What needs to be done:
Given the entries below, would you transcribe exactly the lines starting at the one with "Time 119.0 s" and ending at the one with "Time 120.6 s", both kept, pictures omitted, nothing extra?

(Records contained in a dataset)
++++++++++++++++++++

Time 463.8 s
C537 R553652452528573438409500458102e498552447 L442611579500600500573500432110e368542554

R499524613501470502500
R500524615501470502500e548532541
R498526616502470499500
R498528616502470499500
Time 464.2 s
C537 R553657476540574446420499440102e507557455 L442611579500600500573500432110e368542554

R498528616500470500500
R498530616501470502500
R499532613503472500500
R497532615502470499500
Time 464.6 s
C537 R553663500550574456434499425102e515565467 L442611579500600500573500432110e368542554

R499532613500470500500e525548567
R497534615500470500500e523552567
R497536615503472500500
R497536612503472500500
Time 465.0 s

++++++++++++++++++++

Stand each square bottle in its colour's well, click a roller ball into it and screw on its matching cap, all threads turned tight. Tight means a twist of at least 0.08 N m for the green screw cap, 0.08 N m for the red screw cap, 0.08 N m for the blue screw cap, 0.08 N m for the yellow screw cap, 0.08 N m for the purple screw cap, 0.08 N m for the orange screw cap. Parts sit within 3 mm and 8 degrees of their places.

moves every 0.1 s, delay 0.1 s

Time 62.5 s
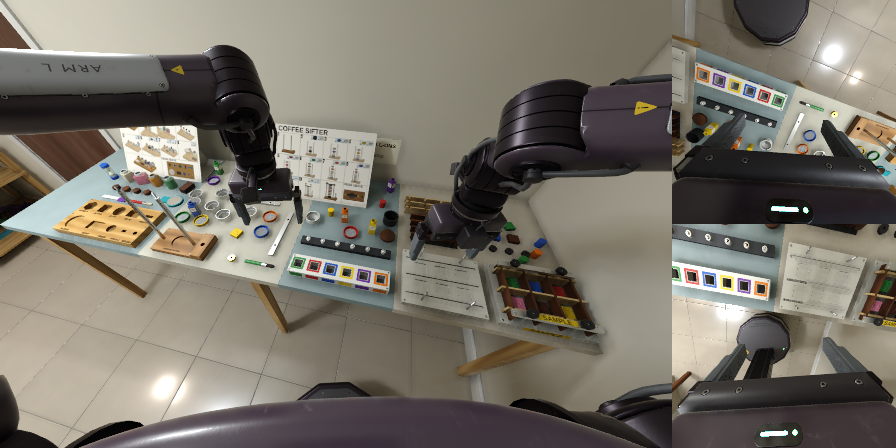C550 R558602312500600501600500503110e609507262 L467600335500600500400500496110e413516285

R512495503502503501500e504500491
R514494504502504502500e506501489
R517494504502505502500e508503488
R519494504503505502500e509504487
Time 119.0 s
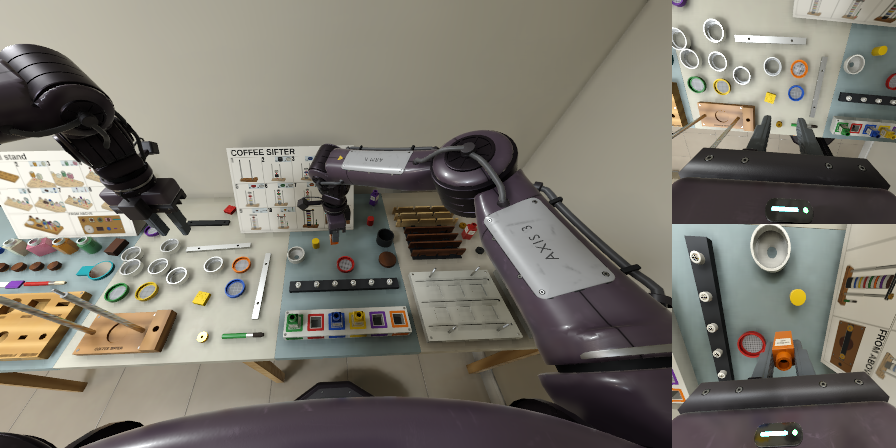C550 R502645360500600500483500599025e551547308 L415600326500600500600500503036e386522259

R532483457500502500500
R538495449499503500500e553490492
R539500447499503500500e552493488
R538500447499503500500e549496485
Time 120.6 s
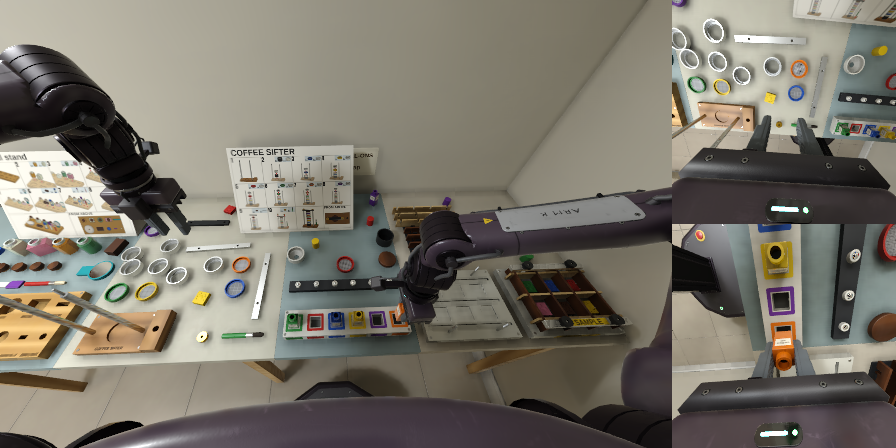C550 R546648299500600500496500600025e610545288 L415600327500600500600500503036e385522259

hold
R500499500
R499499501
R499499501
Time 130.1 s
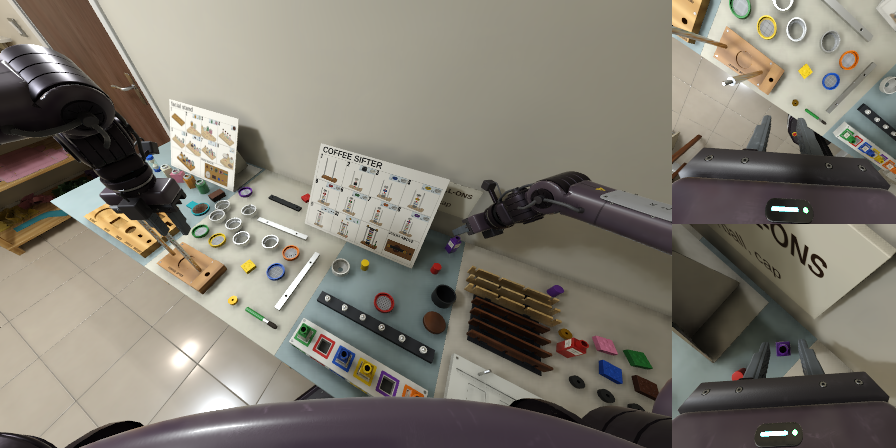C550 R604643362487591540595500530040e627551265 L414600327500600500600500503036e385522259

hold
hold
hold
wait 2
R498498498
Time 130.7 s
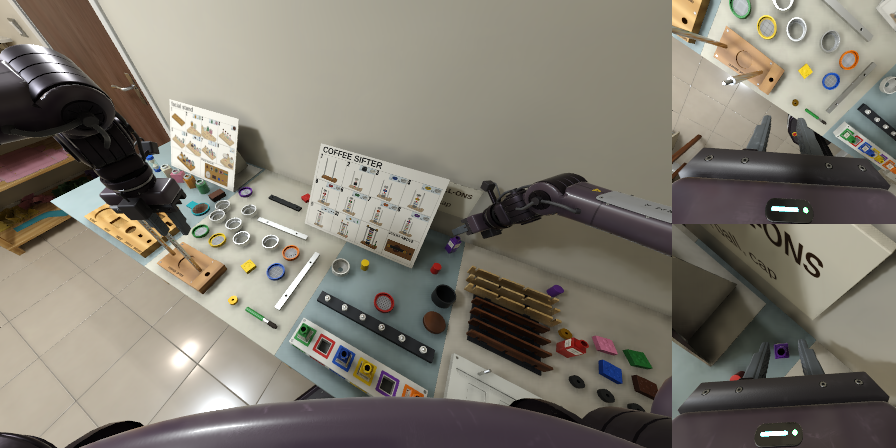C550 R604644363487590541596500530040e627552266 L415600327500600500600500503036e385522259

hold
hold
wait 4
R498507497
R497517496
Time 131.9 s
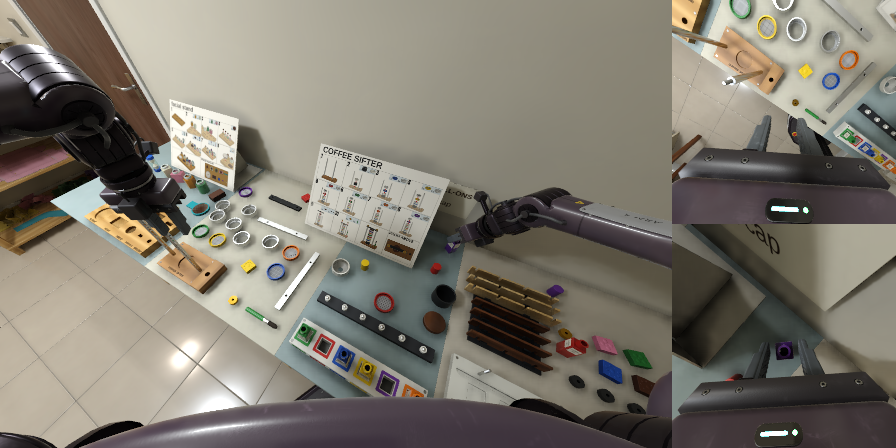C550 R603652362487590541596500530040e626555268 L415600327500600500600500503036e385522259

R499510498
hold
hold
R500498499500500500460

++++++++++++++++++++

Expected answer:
Time 119.0 s
C550 R502645360500600500483500599025e551547308 L415600326500600500600500503036e386522259

R532483457500502500500
R538495449499503500500e553490492
R539500447499503500500e552493488
R538500447499503500500e549496485
Time 120.6 s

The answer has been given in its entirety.